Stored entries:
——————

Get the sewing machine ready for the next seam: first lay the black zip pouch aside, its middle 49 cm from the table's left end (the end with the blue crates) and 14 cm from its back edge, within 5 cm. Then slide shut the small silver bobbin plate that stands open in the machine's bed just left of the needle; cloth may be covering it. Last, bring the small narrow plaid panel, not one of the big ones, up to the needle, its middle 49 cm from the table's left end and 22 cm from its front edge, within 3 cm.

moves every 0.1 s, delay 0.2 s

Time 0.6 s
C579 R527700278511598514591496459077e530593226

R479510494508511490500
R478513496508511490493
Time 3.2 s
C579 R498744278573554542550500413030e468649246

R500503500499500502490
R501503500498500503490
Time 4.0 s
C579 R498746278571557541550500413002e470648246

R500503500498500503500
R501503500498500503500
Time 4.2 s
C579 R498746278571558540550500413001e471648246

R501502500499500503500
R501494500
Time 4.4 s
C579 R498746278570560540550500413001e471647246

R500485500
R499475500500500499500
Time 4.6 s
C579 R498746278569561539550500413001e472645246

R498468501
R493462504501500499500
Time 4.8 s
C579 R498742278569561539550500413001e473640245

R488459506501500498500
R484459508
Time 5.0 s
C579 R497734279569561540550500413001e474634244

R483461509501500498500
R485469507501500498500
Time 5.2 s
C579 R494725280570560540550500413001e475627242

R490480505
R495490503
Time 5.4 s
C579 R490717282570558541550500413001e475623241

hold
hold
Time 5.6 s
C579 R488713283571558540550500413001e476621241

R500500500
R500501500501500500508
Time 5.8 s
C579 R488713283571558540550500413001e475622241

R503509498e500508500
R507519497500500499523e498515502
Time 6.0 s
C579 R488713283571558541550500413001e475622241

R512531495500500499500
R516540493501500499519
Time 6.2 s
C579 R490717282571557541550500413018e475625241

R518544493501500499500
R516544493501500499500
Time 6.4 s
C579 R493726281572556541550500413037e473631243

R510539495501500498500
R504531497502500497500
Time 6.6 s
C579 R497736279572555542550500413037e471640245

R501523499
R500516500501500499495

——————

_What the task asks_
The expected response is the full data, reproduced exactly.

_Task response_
Get the sewing machine ready for the next seam: first lay the black zip pouch aside, its middle 49 cm from the table's left end (the end with the blue crates) and 14 cm from its back edge, within 5 cm. Then slide shut the small silver bobbin plate that stands open in the machine's bed just left of the needle; cloth may be covering it. Last, bring the small narrow plaid panel, not one of the big ones, up to the needle, its middle 49 cm from the table's left end and 22 cm from its front edge, within 3 cm.

moves every 0.1 s, delay 0.2 s

Time 0.6 s
C579 R527700278511598514591496459077e530593226

R479510494508511490500
R478513496508511490493
Time 3.2 s
C579 R498744278573554542550500413030e468649246

R500503500499500502490
R501503500498500503490
Time 4.0 s
C579 R498746278571557541550500413002e470648246

R500503500498500503500
R501503500498500503500
Time 4.2 s
C579 R498746278571558540550500413001e471648246

R501502500499500503500
R501494500
Time 4.4 s
C579 R498746278570560540550500413001e471647246

R500485500
R499475500500500499500
Time 4.6 s
C579 R498746278569561539550500413001e472645246

R498468501
R493462504501500499500
Time 4.8 s
C579 R498742278569561539550500413001e473640245

R488459506501500498500
R484459508
Time 5.0 s
C579 R497734279569561540550500413001e474634244

R483461509501500498500
R485469507501500498500
Time 5.2 s
C579 R494725280570560540550500413001e475627242

R490480505
R495490503
Time 5.4 s
C579 R490717282570558541550500413001e475623241

hold
hold
Time 5.6 s
C579 R488713283571558540550500413001e476621241

R500500500
R500501500501500500508
Time 5.8 s
C579 R488713283571558540550500413001e475622241

R503509498e500508500
R507519497500500499523e498515502
Time 6.0 s
C579 R488713283571558541550500413001e475622241

R512531495500500499500
R516540493501500499519
Time 6.2 s
C579 R490717282571557541550500413018e475625241

R518544493501500499500
R516544493501500499500
Time 6.4 s
C579 R493726281572556541550500413037e473631243

R510539495501500498500
R504531497502500497500
Time 6.6 s
C579 R497736279572555542550500413037e471640245

R501523499
R500516500501500499495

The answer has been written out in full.